用转移矩阵法数值研究二维正方介质柱光子晶体的传输特性

利用转移矩阵方法对二维正方介质柱光子晶体的传输特性进行了研究,数值计算研究了不同晶格、同一晶格柱体截面面积不同、放置方位角不同时光子晶体的传输特性。数值结果表明光子禁带的宽度与中心频率和晶格结构有很大关系,正方晶格更易形成平坦光子禁带,柱体截面面积大,则形成的禁带较宽,在其他因素相同的条件下柱体放置的方位角对光子禁带有重要影响。数值研究表明在正方介质柱下设计宽平坦光子禁带时,可以首先考虑正方晶格结构,其次设法使柱体截面尽量大一些,最后可通过柱体放置方位角来微调光子禁带的宽度与中心频率以达到设计要求。

Transmission Characteristics of 2-D Photonic Crystals of Square Dielectric Rods by the Transfer Matrix Method

Photonic crystals are artificially fabricated periodic dielectric structures. In recent years, a lot of theories and experiments on the application of photonic crystals have been studied. The two-dimensional photonic crystals have more advantage than one-dimensional photonic crystals and the three-dimensional ones, so the theory and application of two-dimensional photonic crystals are still one of the hottest themes in materials science and photonics science.
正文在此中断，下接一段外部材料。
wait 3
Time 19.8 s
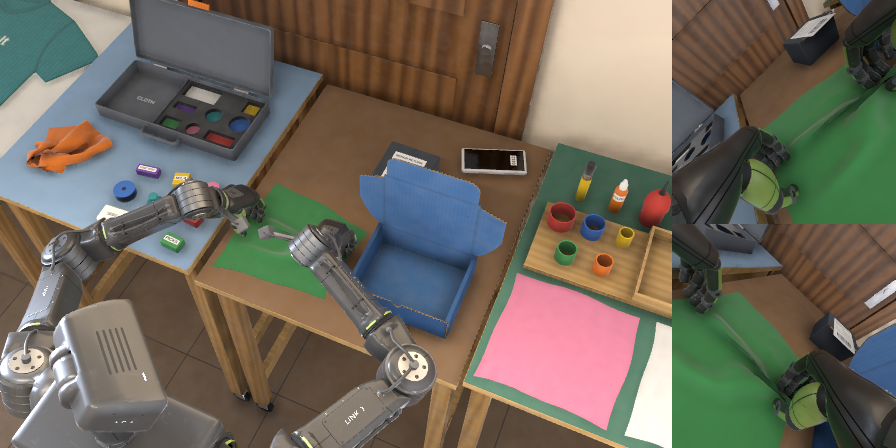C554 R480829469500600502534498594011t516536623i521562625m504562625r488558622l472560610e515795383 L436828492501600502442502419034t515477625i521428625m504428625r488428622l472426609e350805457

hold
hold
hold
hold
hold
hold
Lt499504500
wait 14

There are various methods on studying transmission characteristics of photonic crystals: the plane wave expansion method(PWE), the finite-difference time-domain (FDTD), transfer matrix method (TMM), and multiple scattering method (Order-N). Shangshen Feng et al. used the plane-wave method for quickly calculating a band structure of two-dimensional photonic crystal with triangular lattice, but their studies didn't take into account the square cylinder rods photonic crystals, and the corresponding transmission spectrum was not obtained. In this paper, the transfer matrix method is used to study the transmission characteristics of two-dimension cylindrical photonic crystals of square dielectric rods with different lattice structures, section areas and azimuth angles. In numerical simulation the Mur absorbing boundary conditions and periodic boundary conditions are used to eliminate non-physical reflection of electromagnetic waves considered the actual structure. The nume- rical studies show that the photonic band gap width depends on the center frequency and lattice structure, the square lattice is easier to form smooth photonic band gap and the larger cylinder-sectional area is,the wider band gap is. In the same conditions as other factors, azimuth angle of cylinder impacts the photonic crystal band gap. The numerical study shows in the design of smooth photonic band gap of the square dielectric rod, the square lattice structure is considered first, then try to make the cylinder section as large as possible, finally , the photonic band gap width and center frequency can be fine-tuned to reach design requirements by changing the cylinder azimuth angles. In particular, no literature has reported the results that the band gap can be adjusted by the position azimuth angle, which expands the research of two-dimensional photonic crystals.